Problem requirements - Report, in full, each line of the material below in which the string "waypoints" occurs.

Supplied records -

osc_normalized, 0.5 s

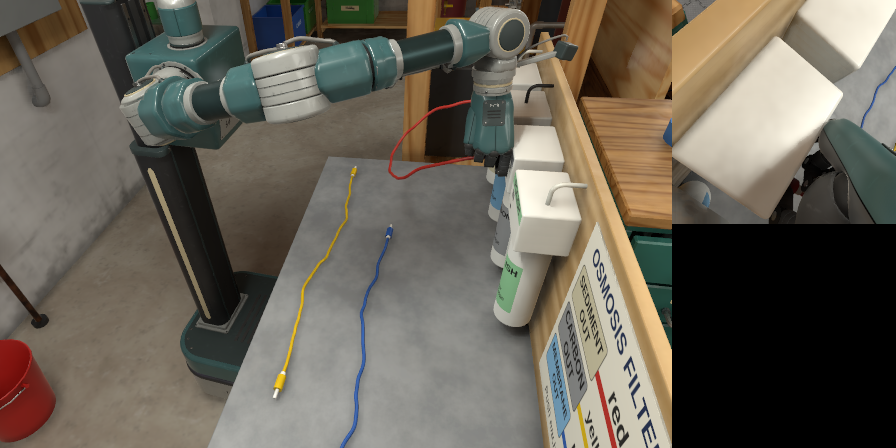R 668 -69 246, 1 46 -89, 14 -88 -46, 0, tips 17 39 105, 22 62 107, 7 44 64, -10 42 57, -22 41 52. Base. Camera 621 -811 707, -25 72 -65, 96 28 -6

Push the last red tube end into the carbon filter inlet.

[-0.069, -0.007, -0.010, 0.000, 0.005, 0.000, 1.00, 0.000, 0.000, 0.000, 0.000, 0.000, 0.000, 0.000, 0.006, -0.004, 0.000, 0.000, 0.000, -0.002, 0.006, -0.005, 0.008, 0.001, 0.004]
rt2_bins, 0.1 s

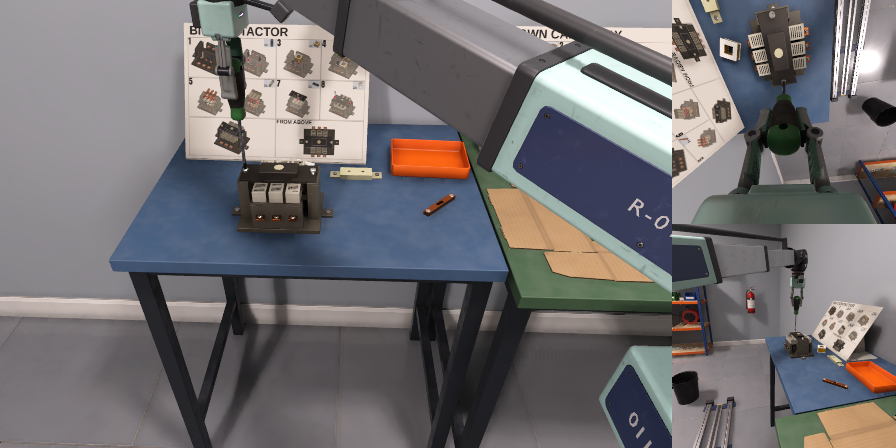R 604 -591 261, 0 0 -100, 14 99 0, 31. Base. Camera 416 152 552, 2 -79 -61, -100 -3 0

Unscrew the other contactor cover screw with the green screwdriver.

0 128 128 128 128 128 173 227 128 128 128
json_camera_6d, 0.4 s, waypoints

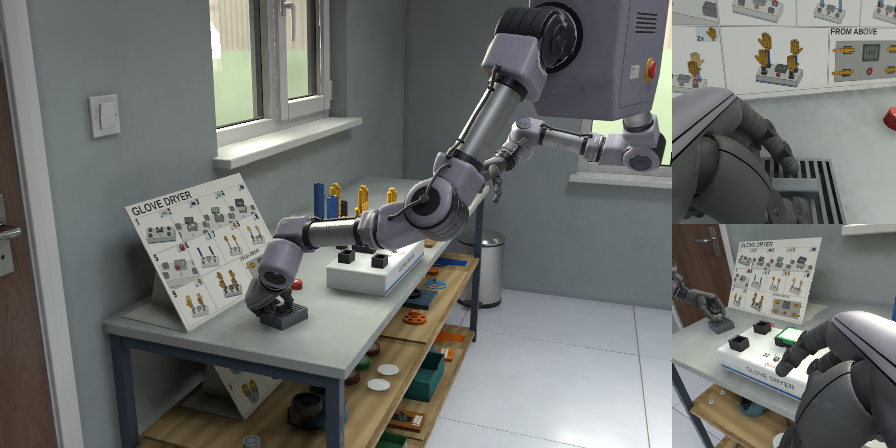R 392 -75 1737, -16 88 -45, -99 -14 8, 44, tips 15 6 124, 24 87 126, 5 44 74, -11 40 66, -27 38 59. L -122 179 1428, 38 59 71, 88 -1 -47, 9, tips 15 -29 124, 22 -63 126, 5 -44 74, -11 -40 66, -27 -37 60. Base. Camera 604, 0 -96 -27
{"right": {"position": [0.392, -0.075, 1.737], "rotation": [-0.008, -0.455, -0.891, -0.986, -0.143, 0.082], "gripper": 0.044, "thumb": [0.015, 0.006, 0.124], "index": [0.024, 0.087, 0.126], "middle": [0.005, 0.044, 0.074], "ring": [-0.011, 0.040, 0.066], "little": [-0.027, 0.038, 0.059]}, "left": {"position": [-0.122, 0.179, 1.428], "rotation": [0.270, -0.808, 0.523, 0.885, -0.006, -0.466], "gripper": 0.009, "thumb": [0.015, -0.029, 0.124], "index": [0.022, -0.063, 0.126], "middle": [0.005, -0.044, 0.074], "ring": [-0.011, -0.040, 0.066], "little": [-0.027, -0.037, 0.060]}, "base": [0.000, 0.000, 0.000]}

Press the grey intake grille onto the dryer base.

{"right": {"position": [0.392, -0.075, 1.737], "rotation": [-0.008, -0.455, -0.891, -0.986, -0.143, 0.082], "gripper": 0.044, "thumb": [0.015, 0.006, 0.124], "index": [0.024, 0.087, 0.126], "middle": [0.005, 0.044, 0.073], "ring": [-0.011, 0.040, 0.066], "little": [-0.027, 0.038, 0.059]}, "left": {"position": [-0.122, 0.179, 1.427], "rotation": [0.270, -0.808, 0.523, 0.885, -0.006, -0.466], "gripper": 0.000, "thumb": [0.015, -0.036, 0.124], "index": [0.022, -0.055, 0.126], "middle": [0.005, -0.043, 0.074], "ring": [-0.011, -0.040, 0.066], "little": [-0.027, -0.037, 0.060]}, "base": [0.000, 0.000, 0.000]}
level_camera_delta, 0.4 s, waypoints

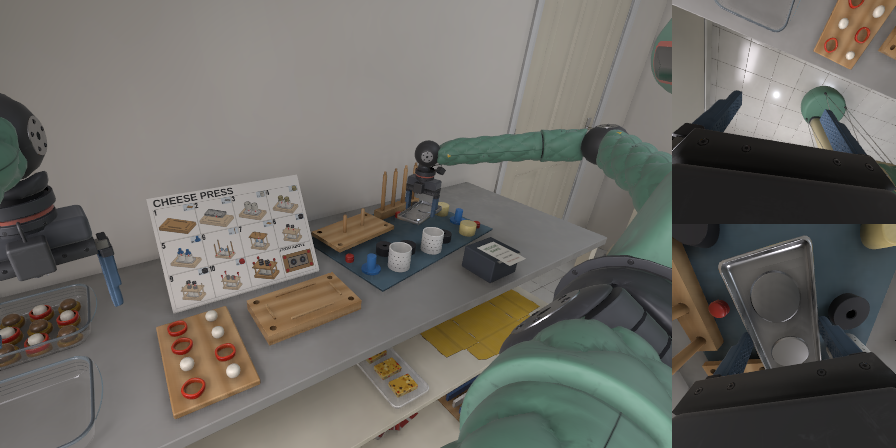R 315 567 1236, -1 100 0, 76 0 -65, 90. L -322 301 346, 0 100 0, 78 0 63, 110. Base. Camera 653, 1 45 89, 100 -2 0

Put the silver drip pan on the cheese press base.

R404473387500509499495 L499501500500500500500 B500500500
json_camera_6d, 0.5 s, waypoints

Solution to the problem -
json_camera_6d, 0.4 s, waypoints
level_camera_delta, 0.4 s, waypoints
json_camera_6d, 0.5 s, waypoints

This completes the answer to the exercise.